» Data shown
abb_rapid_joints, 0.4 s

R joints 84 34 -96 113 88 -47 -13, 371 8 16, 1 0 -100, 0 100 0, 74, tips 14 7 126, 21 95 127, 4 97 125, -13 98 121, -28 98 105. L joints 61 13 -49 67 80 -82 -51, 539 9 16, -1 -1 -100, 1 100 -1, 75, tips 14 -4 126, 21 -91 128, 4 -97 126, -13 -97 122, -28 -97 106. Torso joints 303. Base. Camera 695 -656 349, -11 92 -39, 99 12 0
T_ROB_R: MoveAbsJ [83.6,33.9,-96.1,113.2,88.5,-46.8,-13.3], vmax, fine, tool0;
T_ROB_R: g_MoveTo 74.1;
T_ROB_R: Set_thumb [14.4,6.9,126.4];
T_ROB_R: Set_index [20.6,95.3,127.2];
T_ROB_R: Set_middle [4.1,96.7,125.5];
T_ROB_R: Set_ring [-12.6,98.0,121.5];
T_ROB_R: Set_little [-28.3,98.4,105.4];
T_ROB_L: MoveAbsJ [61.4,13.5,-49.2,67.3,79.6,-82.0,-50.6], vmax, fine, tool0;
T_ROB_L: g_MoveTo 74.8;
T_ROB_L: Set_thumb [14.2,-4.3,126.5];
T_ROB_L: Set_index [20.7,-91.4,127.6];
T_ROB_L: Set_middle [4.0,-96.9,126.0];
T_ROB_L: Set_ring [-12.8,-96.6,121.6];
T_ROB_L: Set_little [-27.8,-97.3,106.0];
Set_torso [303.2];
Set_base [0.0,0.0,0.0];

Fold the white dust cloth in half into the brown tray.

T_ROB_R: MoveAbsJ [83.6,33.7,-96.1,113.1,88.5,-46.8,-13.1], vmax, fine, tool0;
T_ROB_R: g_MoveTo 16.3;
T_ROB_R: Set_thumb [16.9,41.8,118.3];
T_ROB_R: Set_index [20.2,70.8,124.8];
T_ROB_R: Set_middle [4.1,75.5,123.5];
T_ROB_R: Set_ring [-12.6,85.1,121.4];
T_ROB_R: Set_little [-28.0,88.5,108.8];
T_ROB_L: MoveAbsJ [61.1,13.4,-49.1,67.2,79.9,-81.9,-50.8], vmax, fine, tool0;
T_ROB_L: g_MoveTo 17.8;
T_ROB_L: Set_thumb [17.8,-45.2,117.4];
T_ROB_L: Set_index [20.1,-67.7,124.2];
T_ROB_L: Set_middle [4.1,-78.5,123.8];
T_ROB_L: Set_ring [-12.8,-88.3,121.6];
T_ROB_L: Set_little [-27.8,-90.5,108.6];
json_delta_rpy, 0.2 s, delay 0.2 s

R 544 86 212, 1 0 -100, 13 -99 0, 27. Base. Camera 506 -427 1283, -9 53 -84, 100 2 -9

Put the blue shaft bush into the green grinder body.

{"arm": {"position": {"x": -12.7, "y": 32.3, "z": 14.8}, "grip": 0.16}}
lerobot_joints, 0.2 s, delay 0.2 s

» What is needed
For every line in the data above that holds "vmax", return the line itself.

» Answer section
T_ROB_R: MoveAbsJ [83.6,33.9,-96.1,113.2,88.5,-46.8,-13.3], vmax, fine, tool0;
T_ROB_L: MoveAbsJ [61.4,13.5,-49.2,67.3,79.6,-82.0,-50.6], vmax, fine, tool0;
T_ROB_R: MoveAbsJ [83.6,33.7,-96.1,113.1,88.5,-46.8,-13.1], vmax, fine, tool0;
T_ROB_L: MoveAbsJ [61.1,13.4,-49.1,67.2,79.9,-81.9,-50.8], vmax, fine, tool0;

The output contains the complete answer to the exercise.